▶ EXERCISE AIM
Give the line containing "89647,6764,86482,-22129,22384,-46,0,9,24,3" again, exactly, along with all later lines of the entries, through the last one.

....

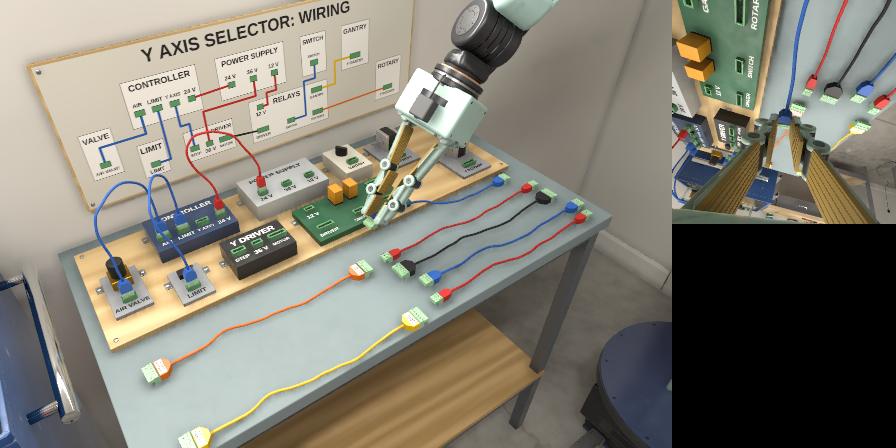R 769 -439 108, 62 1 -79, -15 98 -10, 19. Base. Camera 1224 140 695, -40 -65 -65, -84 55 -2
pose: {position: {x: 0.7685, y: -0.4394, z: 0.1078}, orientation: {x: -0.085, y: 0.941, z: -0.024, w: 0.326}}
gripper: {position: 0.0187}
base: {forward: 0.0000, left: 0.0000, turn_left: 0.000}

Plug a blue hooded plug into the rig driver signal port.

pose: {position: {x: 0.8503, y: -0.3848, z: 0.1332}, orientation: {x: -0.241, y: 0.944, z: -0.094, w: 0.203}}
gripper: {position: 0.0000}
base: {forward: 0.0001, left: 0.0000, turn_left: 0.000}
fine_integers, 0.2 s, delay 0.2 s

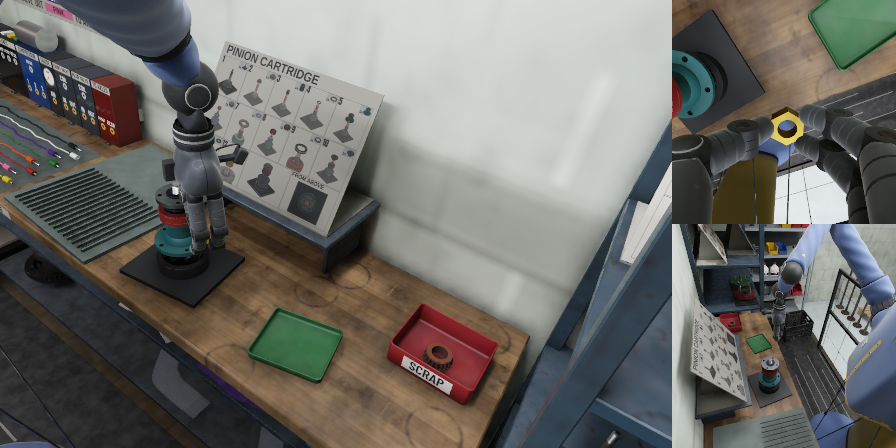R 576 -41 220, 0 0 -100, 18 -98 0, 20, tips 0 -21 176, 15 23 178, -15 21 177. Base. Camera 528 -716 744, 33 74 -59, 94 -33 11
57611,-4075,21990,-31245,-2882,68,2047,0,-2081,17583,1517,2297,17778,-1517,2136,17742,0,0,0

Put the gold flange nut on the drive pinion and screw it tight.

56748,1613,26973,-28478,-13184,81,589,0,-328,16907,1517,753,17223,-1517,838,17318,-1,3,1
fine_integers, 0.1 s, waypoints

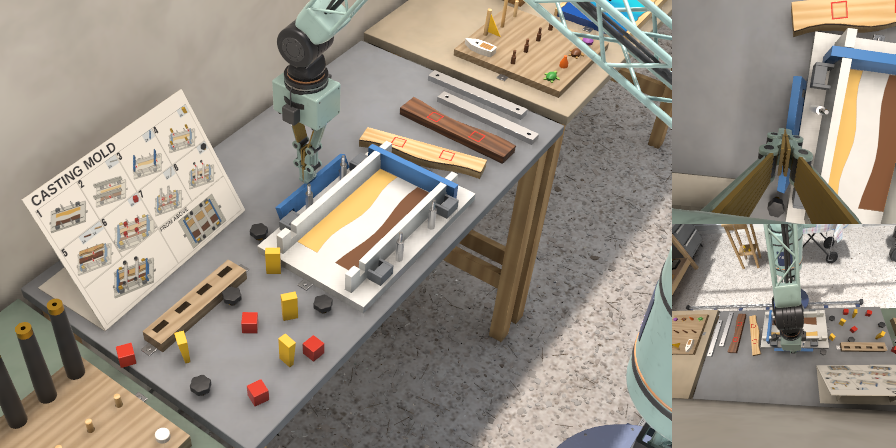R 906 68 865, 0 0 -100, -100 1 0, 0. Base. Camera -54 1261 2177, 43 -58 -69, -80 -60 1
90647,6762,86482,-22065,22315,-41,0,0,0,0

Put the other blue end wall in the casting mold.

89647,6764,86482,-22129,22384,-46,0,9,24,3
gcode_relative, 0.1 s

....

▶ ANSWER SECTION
89647,6764,86482,-22129,22384,-46,0,9,24,3
gcode_relative, 0.1 s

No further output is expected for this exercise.